There was no resolution
to this. And in our context, another aspect that they raised that I thought was
really quite useful as an understanding, was that they
so often when they first encountered the cancer system, somewhere along that
line, they've picked up the message that thank heaven you're here now. We know
what we're doing. This is the best place to get this care. The underlying
message, the implicit or explicit message was, that
those people in primary care only have kind of moderate knowledge. It would
have been good if you'd have been picked up earlier. But know you're in the
right place. So fast forward, six months or a year or, however long, the
patient still got that memory of having the disrespect of the primary care
system when they've entered oncology. And so when we say, actually it's your
last visit, you're back on your primary care practitioner's case load. No
wonder people are feeling abandoned by the relationships, the people that
they've depended on and come to care about, but also abandoned by a system. So
the very classic experience of expecting to feel normal when your treatment
ends and finding in fact that it's very emotionally devastating is partly
related to the ideas of some communication issues that we do have potentially
have control over. And I think in transitioning to advance diseases, one that
many people have studied and recognized. I think that's well understood to be
an important part. But in each stage of the trajectory, from a patient
perspective, slightly different takes on these insights that we've been
studying can emerge. So from all of this we've been able to think about, what
is it that good communication looks like from a patient perspective.
Originally, we thought we'd come up with standards and guidelines but we
quickly saw the error of our ways. We recognize that it is valuable, even
though we won't come up with one package deal as this is exactly what you ought
to do in all circumstances, there are definitely some common patterns that are
useful in developing insights and that these can help us understand how to modify
those over time but also it's extremely useful to understand poor
communication. While we sometimes have focused on good communication, you know,
trying to be positive and optimistic and helping people find it, I've come to
believe that actually some careful attention to what constitutes poor
communication and what we can do about it is also relevant. And certainly it's
relevant from a patient perspective. Supporting the good is only part of the
constellation and attending to and understanding the poor is another piece of
it. So a thing that we're calling the typology of communication errors is
really trying to articulate from a patient perspective what these differences
look like. The first kind of communication error or story of poor communication
that patients tell us, we can describe as occasional misses. And these would be
good people who care about communication who are trying to do their best and
they've had a bad hair day or they misjudged or they just didn't get it quite
right, misinterpretation or a misjudging level of anxiety, something like that.

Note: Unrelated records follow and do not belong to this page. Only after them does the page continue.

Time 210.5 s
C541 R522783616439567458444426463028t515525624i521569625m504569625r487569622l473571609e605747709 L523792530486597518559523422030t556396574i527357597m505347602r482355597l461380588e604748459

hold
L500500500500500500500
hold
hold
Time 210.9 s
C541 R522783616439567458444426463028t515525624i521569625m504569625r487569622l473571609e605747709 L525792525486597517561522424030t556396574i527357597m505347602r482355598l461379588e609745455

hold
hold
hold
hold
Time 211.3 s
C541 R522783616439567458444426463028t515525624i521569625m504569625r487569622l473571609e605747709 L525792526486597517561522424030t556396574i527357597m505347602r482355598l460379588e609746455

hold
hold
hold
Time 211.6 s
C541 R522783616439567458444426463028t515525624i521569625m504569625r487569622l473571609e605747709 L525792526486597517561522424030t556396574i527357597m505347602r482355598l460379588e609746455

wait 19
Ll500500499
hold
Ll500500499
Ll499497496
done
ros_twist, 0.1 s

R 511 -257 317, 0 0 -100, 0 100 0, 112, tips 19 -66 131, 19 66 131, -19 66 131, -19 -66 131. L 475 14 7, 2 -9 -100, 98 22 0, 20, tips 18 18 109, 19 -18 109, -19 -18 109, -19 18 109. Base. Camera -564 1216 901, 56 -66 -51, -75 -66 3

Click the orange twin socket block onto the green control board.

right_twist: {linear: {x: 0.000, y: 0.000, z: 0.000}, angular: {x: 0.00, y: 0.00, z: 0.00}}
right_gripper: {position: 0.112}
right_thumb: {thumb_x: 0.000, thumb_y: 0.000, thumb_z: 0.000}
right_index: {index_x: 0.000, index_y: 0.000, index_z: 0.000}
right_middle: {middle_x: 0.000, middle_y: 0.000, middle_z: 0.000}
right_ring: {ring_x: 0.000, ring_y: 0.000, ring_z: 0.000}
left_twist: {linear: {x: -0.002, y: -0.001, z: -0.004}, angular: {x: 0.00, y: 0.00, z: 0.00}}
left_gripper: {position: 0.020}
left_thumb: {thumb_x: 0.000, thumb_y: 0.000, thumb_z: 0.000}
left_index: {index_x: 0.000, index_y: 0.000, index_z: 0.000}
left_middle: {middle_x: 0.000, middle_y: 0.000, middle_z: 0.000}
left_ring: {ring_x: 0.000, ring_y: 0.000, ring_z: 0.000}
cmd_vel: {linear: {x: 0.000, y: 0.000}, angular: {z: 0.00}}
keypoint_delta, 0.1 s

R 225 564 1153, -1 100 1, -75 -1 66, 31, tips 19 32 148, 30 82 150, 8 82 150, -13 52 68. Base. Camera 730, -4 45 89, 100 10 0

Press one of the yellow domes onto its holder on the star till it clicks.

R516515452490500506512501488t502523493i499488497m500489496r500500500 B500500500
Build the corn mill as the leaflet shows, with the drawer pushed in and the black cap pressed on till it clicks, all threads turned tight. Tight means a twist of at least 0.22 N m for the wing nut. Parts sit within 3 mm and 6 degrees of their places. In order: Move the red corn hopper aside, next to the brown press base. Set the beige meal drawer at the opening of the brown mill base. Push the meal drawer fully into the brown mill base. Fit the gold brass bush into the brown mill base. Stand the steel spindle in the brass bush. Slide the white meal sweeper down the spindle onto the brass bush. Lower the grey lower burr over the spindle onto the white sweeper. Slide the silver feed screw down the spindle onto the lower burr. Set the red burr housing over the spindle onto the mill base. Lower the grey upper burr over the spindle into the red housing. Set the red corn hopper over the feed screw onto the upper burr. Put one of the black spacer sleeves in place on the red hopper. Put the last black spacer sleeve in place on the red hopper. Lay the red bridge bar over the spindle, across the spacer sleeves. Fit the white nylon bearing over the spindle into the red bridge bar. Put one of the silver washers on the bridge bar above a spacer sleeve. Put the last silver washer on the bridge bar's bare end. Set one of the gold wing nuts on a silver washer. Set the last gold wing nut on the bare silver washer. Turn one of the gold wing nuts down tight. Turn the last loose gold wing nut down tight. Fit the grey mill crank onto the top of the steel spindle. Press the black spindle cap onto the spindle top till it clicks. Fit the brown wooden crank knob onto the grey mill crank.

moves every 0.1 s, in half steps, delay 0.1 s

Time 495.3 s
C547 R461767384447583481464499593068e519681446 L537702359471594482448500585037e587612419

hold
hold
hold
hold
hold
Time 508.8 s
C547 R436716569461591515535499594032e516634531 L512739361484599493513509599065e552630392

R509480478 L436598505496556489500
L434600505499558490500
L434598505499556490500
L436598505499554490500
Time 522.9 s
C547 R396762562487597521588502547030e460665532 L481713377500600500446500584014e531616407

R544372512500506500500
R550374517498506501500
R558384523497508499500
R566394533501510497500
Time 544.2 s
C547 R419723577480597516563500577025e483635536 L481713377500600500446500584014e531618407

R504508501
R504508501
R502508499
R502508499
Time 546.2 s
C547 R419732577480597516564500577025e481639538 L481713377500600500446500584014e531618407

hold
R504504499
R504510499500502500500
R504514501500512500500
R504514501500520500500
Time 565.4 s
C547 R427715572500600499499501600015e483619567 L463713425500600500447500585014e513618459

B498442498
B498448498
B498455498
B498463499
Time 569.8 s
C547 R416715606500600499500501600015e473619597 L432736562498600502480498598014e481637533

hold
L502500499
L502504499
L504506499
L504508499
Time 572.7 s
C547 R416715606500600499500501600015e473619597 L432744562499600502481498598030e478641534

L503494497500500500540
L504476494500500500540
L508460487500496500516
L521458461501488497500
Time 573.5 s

Every single clinician has occasional misses even the best, even the ones who
care the most, even the ones with the most skilled communication can get it
slightly wrong sometimes. And from a patient point of view, there's not much
you can do other then gradually mature and continue your professional
development. All of those things that we do are relevant to reducing the
frequency of those occasional misses. And that would be the natural maturing of
the communication skillfulness of a clinician over time, to have fewer
occasional misses. Some things that we can do are to attend to fitness of
practice. You know, if you're not dealing with your own mental health and
whatever else is going on in your life, then you may
well be more likely to make those mistakes. We can articulate professional
standards. We can encourage reflective practice and mentorship. And we can also
use a pay attention. This is where many of these standardized guidelines can be
tremendously helpful. Not to say that they're rule structures but as general
guidelines to help us reduce the chance of those occasional misses. Then
there's a whole other set of communication problems that are what we might call
system misjudgments. These are the kinds of things that are kind of shared
faulty assumptions, conflicting agendas, competing accountabilities and gaps,because we perhaps haven't
added enough of the patient reported outcomes into our analysis of literature.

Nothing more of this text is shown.